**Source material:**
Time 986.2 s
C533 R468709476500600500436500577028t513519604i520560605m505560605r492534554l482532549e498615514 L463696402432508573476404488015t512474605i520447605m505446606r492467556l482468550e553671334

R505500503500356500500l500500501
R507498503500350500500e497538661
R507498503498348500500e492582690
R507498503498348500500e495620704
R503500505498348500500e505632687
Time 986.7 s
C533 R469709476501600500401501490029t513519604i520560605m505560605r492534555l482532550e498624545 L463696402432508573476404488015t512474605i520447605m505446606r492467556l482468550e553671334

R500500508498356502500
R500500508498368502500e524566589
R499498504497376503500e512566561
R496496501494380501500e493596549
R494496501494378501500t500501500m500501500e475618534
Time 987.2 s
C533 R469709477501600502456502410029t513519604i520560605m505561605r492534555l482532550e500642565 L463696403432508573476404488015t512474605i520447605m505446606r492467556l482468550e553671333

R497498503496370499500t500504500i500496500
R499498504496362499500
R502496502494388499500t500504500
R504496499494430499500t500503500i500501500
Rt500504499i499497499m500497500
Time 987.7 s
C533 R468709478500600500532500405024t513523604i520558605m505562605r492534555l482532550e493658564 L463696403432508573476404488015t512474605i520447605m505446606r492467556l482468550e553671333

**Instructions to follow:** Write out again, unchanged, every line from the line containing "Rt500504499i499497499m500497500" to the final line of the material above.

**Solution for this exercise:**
Rt500504499i499497499m500497500
Time 987.7 s
C533 R468709478500600500532500405024t513523604i520558605m505562605r492534555l482532550e493658564 L463696403432508573476404488015t512474605i520447605m505446606r492467556l482468550e553671333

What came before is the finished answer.